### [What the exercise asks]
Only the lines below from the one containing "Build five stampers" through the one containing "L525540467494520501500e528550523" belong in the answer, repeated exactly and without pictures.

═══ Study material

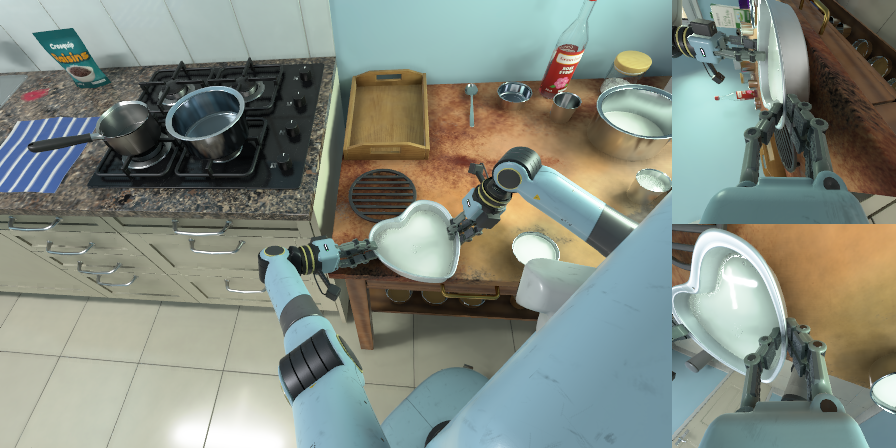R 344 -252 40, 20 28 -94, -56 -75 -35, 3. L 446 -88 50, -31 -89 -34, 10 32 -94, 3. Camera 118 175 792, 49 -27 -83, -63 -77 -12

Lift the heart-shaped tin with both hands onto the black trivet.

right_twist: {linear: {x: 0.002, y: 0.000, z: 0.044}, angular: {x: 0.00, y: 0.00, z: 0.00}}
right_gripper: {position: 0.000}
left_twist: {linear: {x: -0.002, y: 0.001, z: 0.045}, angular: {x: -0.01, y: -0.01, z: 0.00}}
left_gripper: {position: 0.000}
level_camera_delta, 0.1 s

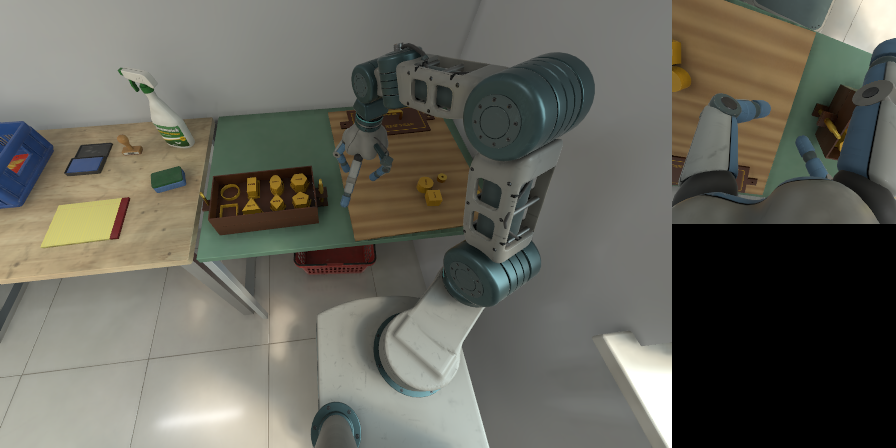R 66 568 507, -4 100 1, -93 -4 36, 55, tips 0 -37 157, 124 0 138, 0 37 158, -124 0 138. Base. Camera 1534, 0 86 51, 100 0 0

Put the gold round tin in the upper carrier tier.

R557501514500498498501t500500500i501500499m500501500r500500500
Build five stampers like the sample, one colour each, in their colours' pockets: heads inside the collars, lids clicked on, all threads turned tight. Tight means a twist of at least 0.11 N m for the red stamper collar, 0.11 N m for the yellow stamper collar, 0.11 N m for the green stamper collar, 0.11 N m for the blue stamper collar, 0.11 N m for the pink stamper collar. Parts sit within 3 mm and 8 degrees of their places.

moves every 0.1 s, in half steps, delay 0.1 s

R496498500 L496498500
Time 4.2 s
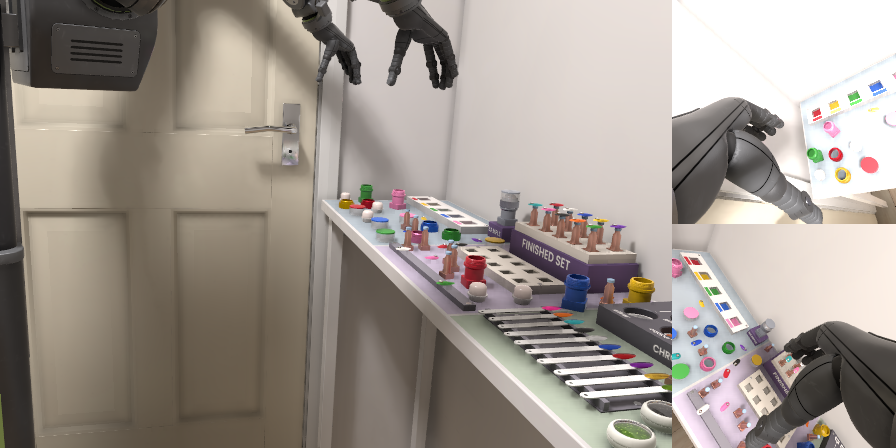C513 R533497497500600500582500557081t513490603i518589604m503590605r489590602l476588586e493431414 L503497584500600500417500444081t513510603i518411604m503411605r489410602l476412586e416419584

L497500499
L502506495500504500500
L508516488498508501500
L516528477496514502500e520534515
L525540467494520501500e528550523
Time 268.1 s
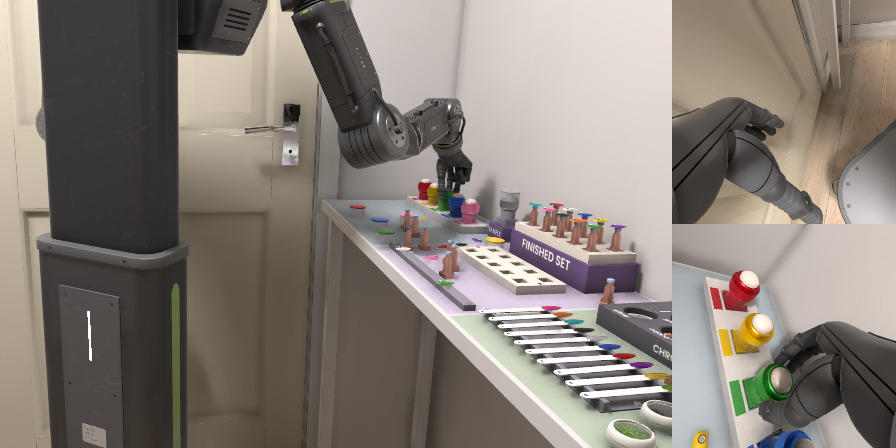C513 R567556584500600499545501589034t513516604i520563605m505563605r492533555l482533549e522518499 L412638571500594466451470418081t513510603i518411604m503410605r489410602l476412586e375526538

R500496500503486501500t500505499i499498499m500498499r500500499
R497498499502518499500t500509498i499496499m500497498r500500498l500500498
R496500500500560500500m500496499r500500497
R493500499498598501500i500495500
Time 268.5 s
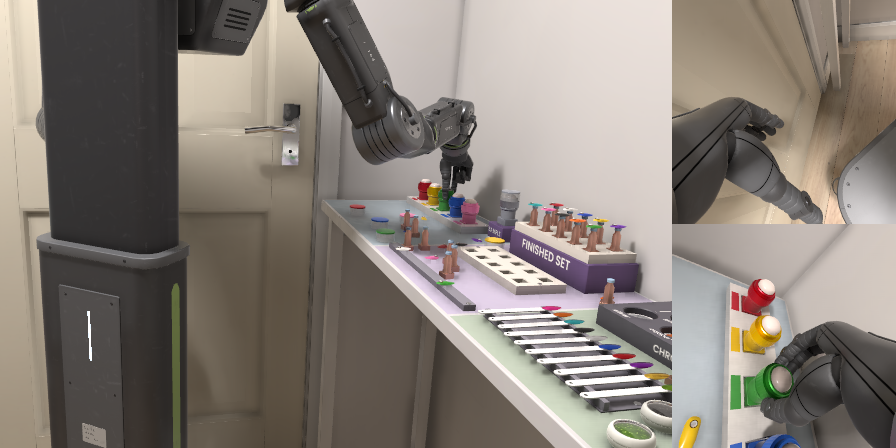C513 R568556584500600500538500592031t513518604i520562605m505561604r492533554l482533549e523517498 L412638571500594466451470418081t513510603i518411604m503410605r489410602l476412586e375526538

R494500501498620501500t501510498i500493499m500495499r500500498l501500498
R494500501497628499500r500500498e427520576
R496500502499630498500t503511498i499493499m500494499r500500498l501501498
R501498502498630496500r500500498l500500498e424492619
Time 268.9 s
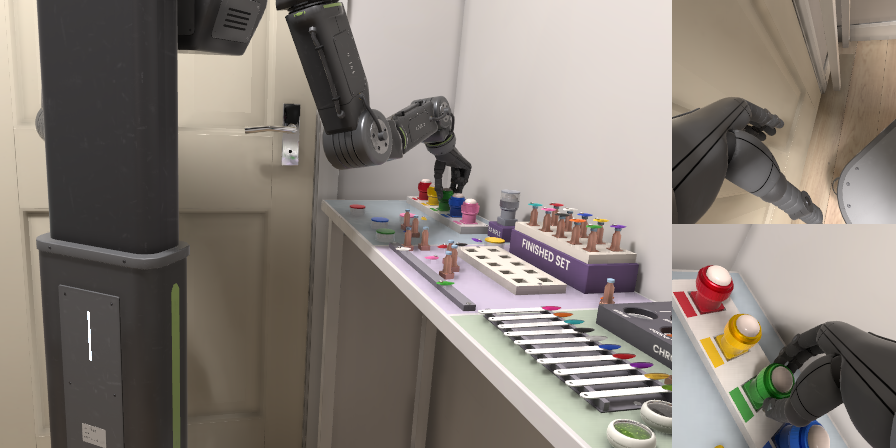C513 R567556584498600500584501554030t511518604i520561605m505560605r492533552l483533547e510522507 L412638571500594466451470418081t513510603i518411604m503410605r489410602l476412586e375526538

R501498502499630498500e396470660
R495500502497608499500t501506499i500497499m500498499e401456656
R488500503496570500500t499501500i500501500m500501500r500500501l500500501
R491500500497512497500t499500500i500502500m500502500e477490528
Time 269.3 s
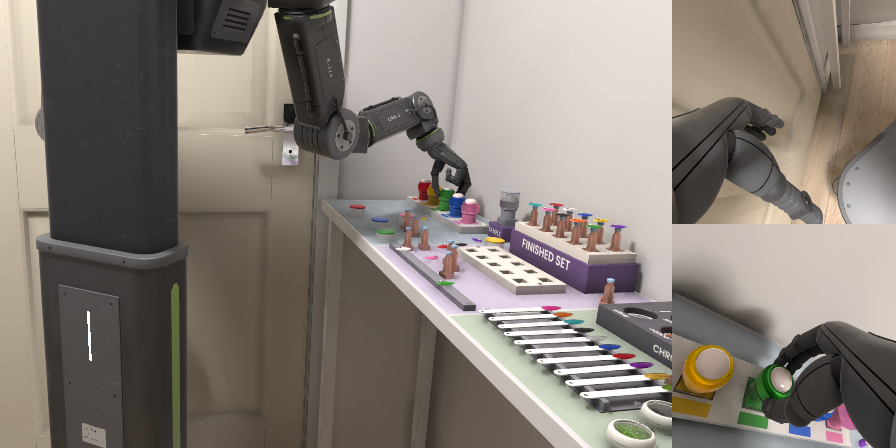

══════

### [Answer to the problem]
Build five stampers like the sample, one colour each, in their colours' pockets: heads inside the collars, lids clicked on, all threads turned tight. Tight means a twist of at least 0.11 N m for the red stamper collar, 0.11 N m for the yellow stamper collar, 0.11 N m for the green stamper collar, 0.11 N m for the blue stamper collar, 0.11 N m for the pink stamper collar. Parts sit within 3 mm and 8 degrees of their places.

moves every 0.1 s, in half steps, delay 0.1 s

R496498500 L496498500
Time 4.2 s
C513 R533497497500600500582500557081t513490603i518589604m503590605r489590602l476588586e493431414 L503497584500600500417500444081t513510603i518411604m503411605r489410602l476412586e416419584

L497500499
L502506495500504500500
L508516488498508501500
L516528477496514502500e520534515
L525540467494520501500e528550523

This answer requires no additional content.